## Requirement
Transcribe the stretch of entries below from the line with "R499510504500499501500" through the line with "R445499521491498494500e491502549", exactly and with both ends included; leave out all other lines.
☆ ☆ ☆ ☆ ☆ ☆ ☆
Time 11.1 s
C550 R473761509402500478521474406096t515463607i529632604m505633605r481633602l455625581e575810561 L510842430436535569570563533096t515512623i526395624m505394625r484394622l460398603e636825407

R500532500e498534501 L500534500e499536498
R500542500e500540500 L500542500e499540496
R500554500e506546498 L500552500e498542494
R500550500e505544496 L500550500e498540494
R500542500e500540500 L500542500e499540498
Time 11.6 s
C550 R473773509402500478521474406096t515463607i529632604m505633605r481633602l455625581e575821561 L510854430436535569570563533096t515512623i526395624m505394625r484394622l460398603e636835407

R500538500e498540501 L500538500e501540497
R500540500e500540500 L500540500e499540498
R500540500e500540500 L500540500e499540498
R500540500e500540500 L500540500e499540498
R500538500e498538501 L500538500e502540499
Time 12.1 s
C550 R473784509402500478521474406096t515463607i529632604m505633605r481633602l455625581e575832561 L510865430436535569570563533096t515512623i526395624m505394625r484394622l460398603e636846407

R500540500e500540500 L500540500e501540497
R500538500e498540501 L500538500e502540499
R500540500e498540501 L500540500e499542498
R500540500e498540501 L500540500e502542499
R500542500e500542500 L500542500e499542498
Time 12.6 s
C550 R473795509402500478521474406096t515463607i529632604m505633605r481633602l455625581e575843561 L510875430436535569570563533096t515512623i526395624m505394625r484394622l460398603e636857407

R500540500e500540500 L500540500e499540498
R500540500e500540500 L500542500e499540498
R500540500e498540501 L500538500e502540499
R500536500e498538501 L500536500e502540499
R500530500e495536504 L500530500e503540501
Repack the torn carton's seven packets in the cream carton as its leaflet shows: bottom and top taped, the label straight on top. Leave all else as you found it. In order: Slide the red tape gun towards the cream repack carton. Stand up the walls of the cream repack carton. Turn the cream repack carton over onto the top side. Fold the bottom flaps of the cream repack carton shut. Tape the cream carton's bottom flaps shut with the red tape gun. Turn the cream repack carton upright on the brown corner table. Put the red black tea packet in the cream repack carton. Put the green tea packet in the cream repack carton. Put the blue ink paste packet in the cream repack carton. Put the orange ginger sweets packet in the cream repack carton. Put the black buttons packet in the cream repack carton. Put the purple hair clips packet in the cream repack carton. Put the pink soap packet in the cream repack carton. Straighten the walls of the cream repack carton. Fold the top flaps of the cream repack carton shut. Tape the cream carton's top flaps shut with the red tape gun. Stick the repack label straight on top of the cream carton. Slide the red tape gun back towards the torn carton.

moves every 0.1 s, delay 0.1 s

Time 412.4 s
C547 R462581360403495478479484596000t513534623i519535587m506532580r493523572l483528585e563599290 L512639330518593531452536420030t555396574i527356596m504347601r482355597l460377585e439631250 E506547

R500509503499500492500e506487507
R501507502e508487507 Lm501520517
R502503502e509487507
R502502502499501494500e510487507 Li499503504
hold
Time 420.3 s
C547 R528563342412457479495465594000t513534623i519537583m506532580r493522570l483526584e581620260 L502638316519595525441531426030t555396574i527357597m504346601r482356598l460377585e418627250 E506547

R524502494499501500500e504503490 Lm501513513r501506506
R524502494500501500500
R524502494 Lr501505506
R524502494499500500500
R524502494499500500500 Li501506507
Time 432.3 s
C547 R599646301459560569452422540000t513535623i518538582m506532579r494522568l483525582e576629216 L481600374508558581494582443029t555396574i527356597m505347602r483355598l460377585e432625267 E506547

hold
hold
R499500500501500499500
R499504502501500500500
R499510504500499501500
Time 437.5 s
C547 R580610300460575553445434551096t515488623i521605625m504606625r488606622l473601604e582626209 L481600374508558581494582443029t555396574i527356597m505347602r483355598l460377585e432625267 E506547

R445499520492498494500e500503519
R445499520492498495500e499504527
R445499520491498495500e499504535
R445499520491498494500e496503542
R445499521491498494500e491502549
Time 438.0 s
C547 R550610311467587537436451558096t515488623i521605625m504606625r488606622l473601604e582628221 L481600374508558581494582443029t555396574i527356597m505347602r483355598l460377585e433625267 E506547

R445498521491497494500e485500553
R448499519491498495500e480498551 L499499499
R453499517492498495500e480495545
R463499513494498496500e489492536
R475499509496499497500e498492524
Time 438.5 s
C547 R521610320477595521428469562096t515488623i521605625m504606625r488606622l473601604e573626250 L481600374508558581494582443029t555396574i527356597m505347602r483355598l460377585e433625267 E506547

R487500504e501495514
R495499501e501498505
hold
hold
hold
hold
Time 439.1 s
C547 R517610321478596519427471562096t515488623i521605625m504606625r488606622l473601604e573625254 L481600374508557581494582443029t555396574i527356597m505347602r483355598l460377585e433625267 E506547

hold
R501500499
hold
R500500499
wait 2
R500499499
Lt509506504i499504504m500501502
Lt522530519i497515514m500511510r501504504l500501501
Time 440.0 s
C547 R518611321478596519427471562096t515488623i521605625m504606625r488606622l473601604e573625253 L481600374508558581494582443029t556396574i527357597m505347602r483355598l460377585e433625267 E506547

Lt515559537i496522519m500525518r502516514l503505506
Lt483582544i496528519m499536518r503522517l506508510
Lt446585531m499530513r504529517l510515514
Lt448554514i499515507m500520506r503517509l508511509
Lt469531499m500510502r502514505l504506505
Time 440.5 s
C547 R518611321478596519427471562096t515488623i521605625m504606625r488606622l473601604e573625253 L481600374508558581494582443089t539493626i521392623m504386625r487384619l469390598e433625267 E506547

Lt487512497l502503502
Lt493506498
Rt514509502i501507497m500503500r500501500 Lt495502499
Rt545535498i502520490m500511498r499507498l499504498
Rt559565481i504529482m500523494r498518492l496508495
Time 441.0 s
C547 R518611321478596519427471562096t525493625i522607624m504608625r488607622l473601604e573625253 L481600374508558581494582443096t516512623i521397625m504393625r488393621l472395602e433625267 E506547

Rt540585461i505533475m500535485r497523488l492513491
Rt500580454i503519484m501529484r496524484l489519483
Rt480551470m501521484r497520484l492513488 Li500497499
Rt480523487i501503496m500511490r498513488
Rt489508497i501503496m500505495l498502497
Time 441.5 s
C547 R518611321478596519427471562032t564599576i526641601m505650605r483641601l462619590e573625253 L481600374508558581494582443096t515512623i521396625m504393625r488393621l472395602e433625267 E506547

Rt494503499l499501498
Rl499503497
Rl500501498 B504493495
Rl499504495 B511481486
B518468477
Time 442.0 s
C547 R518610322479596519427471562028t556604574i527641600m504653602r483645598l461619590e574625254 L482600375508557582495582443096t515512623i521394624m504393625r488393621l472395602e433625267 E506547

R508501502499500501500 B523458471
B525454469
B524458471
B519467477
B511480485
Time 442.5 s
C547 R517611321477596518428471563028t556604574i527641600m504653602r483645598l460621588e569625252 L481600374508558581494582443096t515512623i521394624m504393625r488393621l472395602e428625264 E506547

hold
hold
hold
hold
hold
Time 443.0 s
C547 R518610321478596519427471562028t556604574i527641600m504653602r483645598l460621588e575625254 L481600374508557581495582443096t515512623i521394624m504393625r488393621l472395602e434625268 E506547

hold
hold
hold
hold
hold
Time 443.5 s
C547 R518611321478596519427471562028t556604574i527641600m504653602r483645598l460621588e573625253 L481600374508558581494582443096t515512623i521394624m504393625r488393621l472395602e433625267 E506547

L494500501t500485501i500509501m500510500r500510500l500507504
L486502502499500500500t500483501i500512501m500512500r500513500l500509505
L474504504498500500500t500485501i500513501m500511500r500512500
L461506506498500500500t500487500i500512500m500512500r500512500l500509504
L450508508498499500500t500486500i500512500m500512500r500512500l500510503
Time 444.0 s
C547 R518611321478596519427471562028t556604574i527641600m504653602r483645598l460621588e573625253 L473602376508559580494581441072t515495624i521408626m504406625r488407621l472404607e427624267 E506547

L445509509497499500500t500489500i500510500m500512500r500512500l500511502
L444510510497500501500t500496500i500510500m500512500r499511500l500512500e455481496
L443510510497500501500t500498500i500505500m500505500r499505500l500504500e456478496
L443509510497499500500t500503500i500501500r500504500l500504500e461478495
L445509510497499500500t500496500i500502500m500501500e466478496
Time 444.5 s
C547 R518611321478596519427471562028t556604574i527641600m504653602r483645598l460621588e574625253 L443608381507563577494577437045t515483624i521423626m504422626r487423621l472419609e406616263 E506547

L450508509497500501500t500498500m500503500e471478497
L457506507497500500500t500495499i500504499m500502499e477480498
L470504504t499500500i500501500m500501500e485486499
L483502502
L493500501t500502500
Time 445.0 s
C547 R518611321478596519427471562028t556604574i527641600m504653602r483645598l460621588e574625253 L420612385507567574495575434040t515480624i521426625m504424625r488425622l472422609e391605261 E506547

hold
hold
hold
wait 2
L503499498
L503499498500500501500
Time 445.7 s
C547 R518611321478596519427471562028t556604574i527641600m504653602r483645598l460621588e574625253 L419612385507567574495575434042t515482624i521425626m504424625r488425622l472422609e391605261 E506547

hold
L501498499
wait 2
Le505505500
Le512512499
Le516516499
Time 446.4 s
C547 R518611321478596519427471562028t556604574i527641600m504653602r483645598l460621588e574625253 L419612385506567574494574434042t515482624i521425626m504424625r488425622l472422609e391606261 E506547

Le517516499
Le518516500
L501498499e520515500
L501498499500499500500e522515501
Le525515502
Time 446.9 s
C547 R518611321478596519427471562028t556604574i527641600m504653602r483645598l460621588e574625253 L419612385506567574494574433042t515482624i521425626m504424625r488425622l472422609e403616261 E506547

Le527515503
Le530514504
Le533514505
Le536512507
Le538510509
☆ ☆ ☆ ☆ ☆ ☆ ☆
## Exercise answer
R499510504500499501500
Time 437.5 s
C547 R580610300460575553445434551096t515488623i521605625m504606625r488606622l473601604e582626209 L481600374508558581494582443029t555396574i527356597m505347602r483355598l460377585e432625267 E506547

R445499520492498494500e500503519
R445499520492498495500e499504527
R445499520491498495500e499504535
R445499520491498494500e496503542
R445499521491498494500e491502549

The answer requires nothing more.